The best thing in “Fences” is the talk that floats free from the drama—the opening chat between Troy and Bono on the back of the garbage truck, its riffing and ribald continuation in the Maxson back yard with Rose joining in; Troy’s talk with Bono and Lyons about growing up in the Deep South amid family trouble, which turns into Troy’s great monologue about how he came to be on his own at the age of fourteen, walking to Mobile and facing injustices of segregation that he found shocking and that changed the course of his life; and Rose’s great monologue near the end about the inner bargain that she made in marrying Troy. The best single moment in the movie belongs to Davis, when (I’ll avoid spoilers) she reaches a breaking point in her relationship with Troy. It’s a moment so quiet and casual, despite its dramatic thunder, that it seems to need the camera and the microphone to catch it. Though Davis turns toward the camera at that moment, her turn, with her eyes lowered, has such abandon that it seems as if the actress herself had, in a moment of utter possession, forgotten it was there. Davis’s genius is to infuse the high drama with such natural spontaneity; it’s a moment of shared inspiration, Davis’s as actor and Washington’s as director, that displays the spontaneity, the ferocity, and the risk of transformative cinematic freedom that’s lacking in the rest of the film.
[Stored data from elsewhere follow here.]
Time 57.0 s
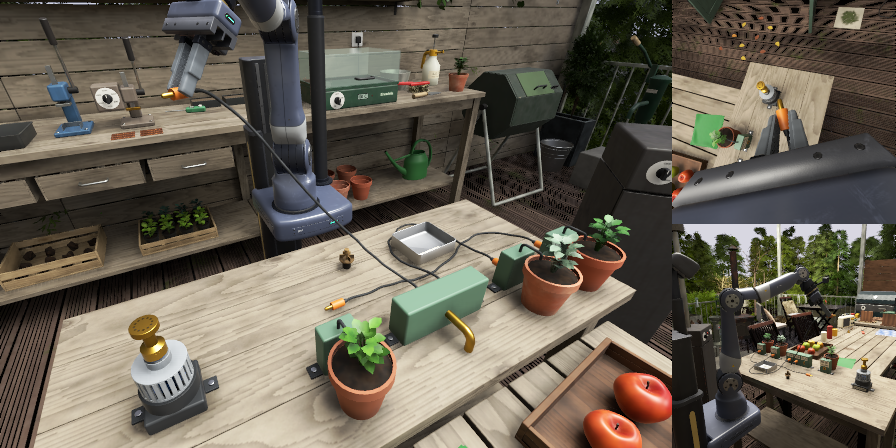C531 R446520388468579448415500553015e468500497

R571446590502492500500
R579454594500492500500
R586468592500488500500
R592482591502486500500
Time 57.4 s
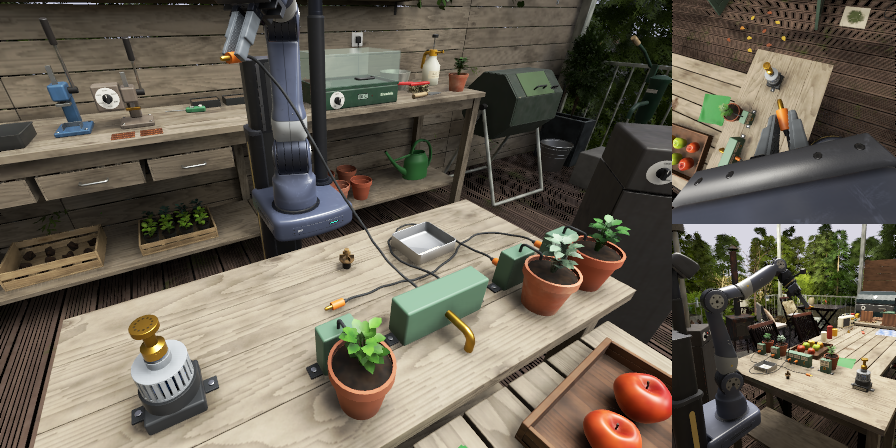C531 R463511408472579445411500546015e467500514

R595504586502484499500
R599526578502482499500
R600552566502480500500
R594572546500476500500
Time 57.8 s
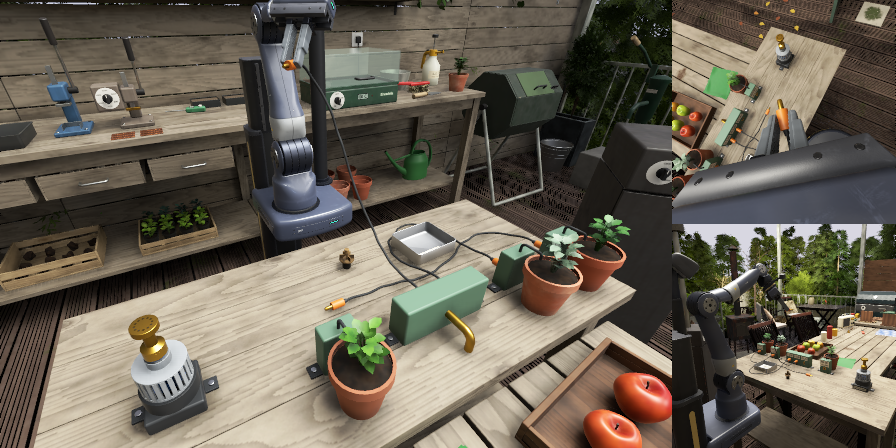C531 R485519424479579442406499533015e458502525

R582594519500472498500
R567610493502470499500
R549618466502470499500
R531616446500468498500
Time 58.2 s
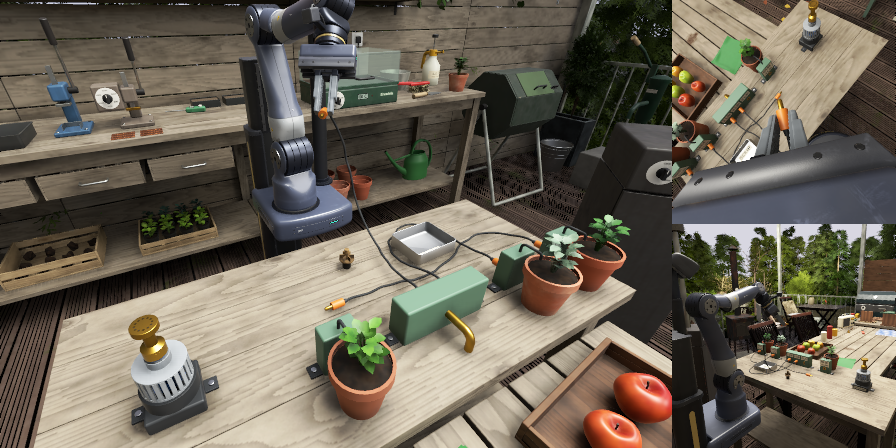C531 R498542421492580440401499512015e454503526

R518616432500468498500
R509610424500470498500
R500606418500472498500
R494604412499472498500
It’s the one moment in the film that reaches the heart of theatrical cinema—the moment in which the text itself seems transformed into images. Theatrical performance isn’t antithetical to movies; it’s essential to them—especially when it’s pushed to the extremes that distinguish theatre from movies, when it captures the fear factor of the stage. The thrill of theatre is the sense of menace, of the actor leaping from the stage into the audience, of the actor’s own potential danger. If movies, as Jean Cocteau said, are “death at work,” the theatre is work that confronts the imminent possibility of death. Calamity onscreen can be edited out; calamity onstage is an inescapable shadow. Actors directed to deploy and surpass their technique infuse movies with this existential menace, but “Fences” stays within the bounds of its calibrated performances; the actors never threaten to break out of the characters and burst through the screen with explosive physicality.
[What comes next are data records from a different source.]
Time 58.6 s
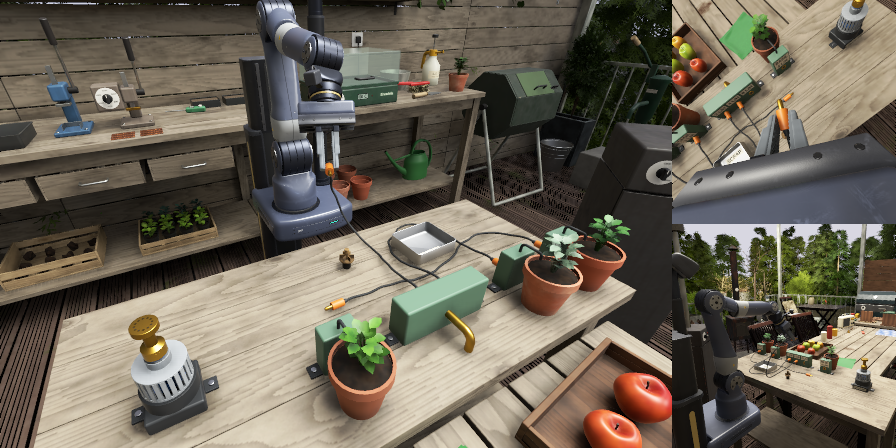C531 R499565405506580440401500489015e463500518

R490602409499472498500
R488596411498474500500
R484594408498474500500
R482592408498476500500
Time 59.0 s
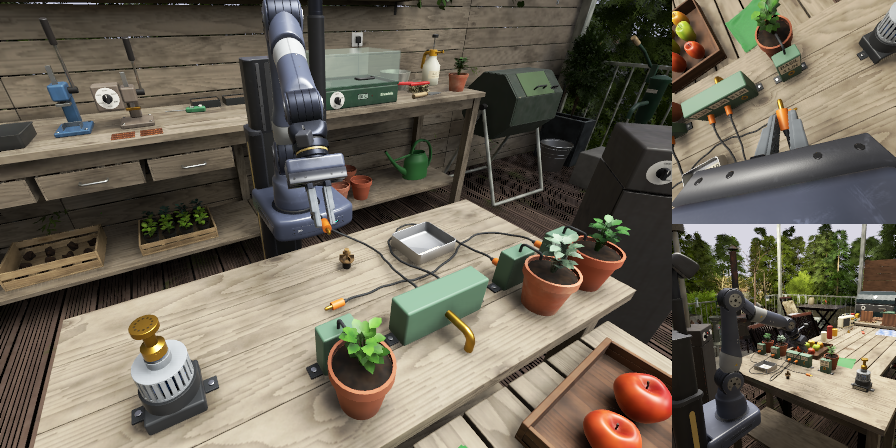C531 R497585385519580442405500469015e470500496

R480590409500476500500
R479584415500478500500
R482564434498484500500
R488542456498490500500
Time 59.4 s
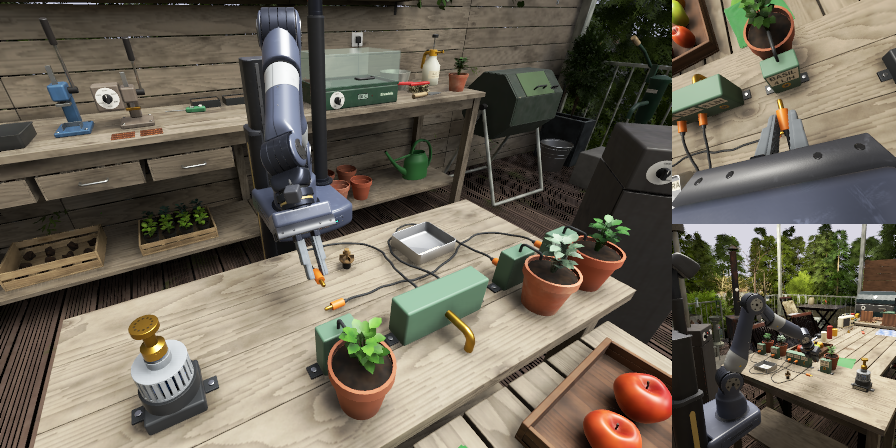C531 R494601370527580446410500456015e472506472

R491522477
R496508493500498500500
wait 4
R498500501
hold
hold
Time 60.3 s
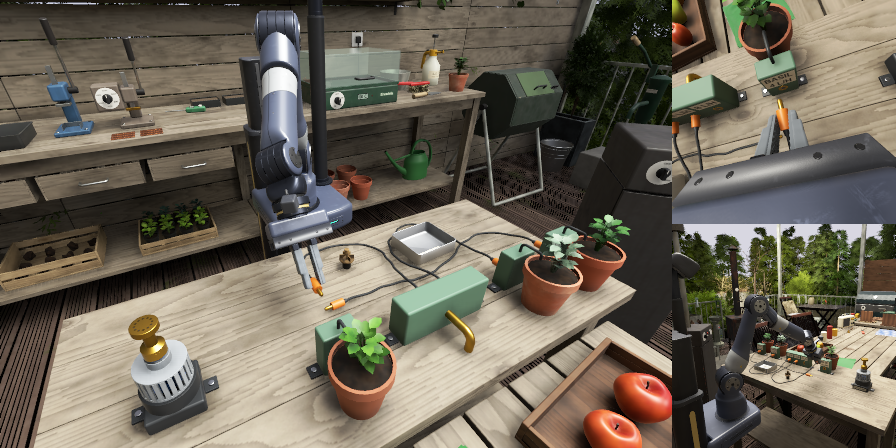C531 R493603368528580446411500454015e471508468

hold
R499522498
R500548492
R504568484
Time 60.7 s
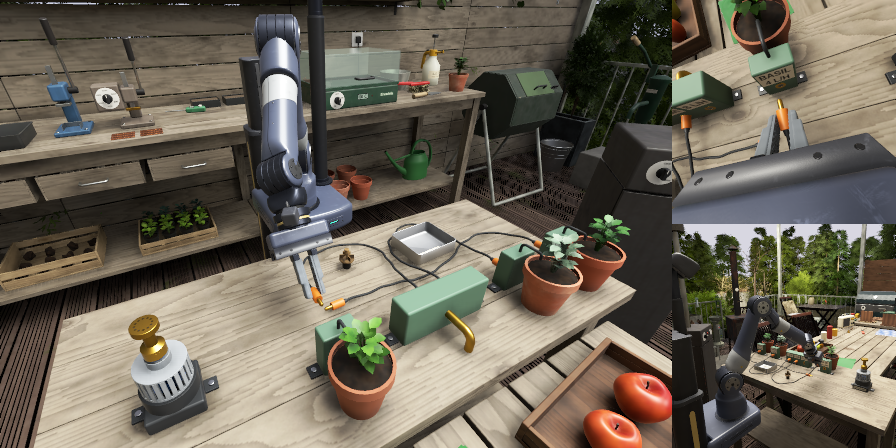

“Fences” has already won its actors a slew of awards from critics’ groups as well as a couple of Golden Globes nominations. (The ceremony is on Sunday night.) I don’t think these accolades are simply a matter of the honor that’s due the actors themselves, the sheer pleasure in seeing them do such ample and substantial work, although offering awards in praise of great ongoing careers is worthy in itself. Rather, highly rehearsed and technically precise performances of the sort seen in “Fences” mesh with critics’ own familiar technique, the habit and ease of evaluating work in terms of definable standards. Movie acting is a miracle. Onscreen power often emerges full-blown among accidentally discovered performers with little training and little technique; what’s frightening about it is that no effort can develop it—or keep it. The virtuosity of theatrical craft, by comparison, is reassuring in its transmissibility and manageability; it’s nearly quantifiable, which allows critics to play teacher and assign the equivalent of a numerical grade. But the greatest movie acting is too mysterious to be measured. In theatre, actors give; in movies, actors are taken from. In “Fences,” the actors give and give and give; their devotion to Wilson’s words and world is—with only a few exceptions—more moving and more immediately human than their embodiment and development of the characters they portray.